Unanswered question number two: was the Diallo trial moved to avoid a Bronx jury or a certain black judge?

Now let’s return to Queens and the Sean Bell case, where two detectives are charged with manslaughter, a third with reckless endangerment. Here, we are in the Second Judicial Department.

The Second Department has its own rules. Unlike the First Department, past practice has been to begin selecting a jury before making a decision on whether to change the venue.

As Queens Boulevard’s eminent legal mind, Marvyn Kornberg, put it, “In the Second Department, you make your [change of venue] motion but they do not decide it until you try to pick a jury and show them you can’t.”

There are other differences. The pre-trial publicity in the Bell case does not approach Diallo’s. Yes, Mayor Michael Bloomberg’s initial public astonishment at the number of bullets fired at Bell was prejudicial, and yes, Sharpton has been Sharpton. But after Queens D.A. Richard Brown warned him that making too much of a ruckus could cause the very change of venue Sharpton opposes, The Rev. backed off some.

Then there is the assignment of the judge, Arthur Cooperman. He does not have Williams’s baggage. Even the detectives’ union considers him middle-of-the-road.

Finally, there are the intangibles, which suggest the case will remain in Queens. A courtroom — closed for the past few months — has just undergone a $150,000 renovation for the trial.

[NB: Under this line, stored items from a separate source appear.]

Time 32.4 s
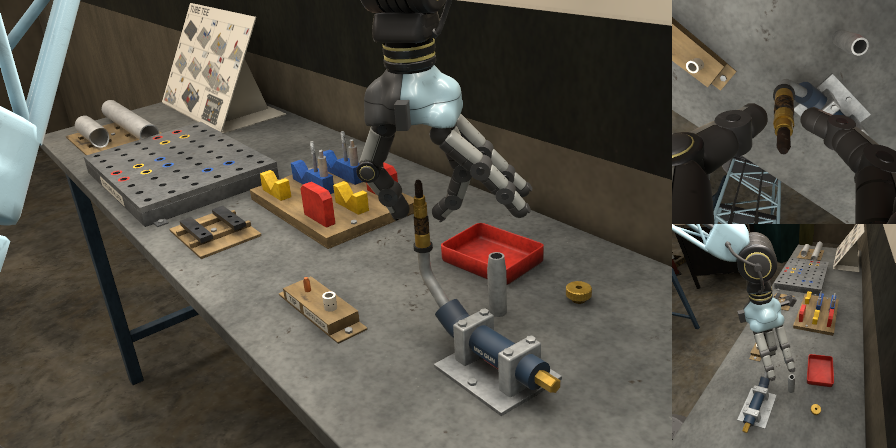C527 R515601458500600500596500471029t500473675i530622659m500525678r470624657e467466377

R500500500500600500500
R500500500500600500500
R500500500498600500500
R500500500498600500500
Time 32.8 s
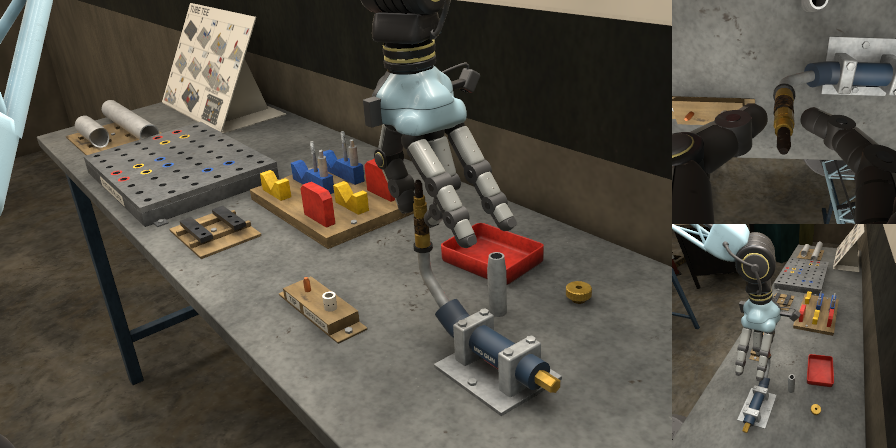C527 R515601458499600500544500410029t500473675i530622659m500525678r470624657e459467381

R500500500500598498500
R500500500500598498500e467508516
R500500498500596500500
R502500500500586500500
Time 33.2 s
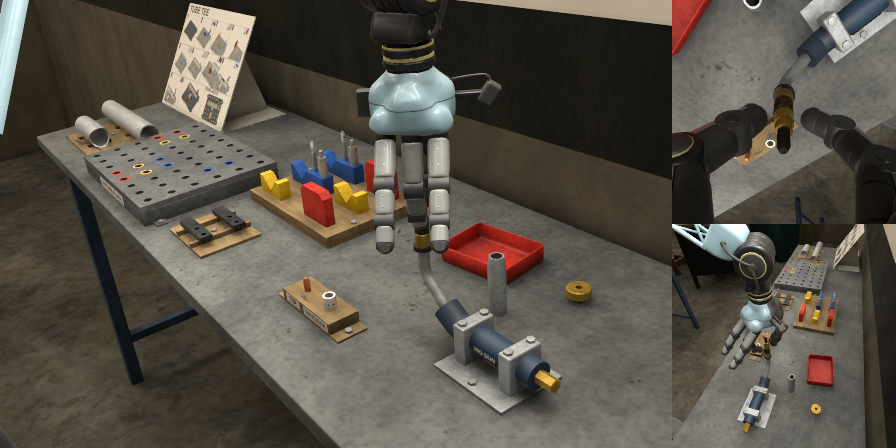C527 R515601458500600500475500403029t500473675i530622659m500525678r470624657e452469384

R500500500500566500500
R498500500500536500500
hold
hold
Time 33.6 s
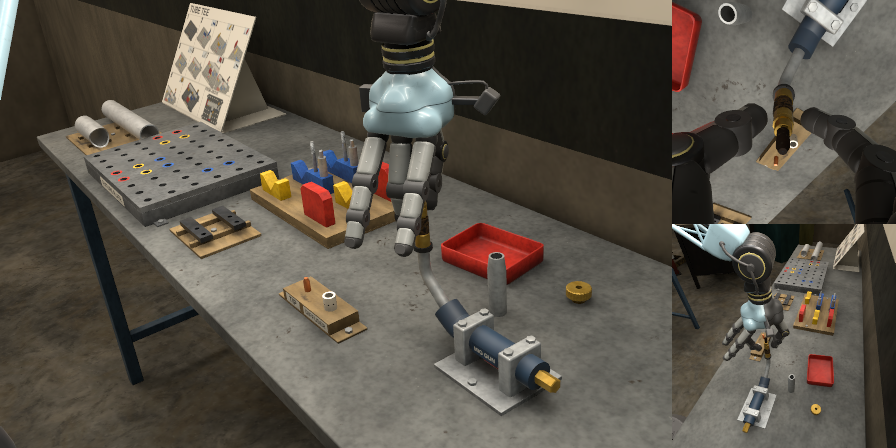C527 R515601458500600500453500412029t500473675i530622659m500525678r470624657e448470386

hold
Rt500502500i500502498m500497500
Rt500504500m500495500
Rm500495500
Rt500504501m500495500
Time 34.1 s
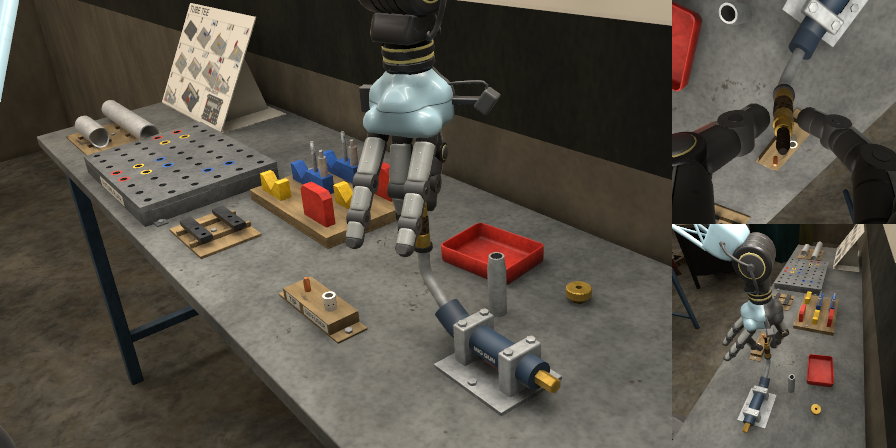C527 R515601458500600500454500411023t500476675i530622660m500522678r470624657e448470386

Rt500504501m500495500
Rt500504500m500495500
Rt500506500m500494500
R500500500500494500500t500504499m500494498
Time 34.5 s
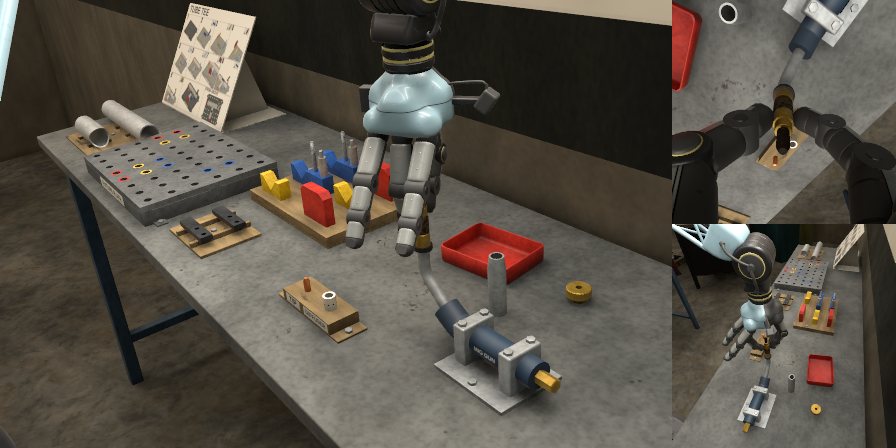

More importantly, D.A. Brown served for ten years on the same appellate court that will make the change-of-venue decision. As Roberts’s success in the Diallo case might indicate, when it comes to the state judiciary, never underestimate the value of cronyism.


No Scrooges at Intel.
Guess who’s helping finance that famous Intel Christmas party that nobody wanted to attend, which was finally held last Thursday? City taxpayers. Sources say Intel officials offered the inducement of two paid overtime hours to off-set the $75-a-head party fee. Poor Deputy Commissioner of Intelligence David Cohen. Is he so unpopular that’s the only way guys will come to his party?


The Big Sleeper
. Why did Assistant Chief John Colgan want to avoid taking a physical when he rejoined the department after a year’s absence when his rabbi, Joseph Wuensch, returned as Police Commissioner Ray Kelly’s Chief of Staff? If you’re gone for a year, you have to take the physical before you return. Why didn’t Colgan?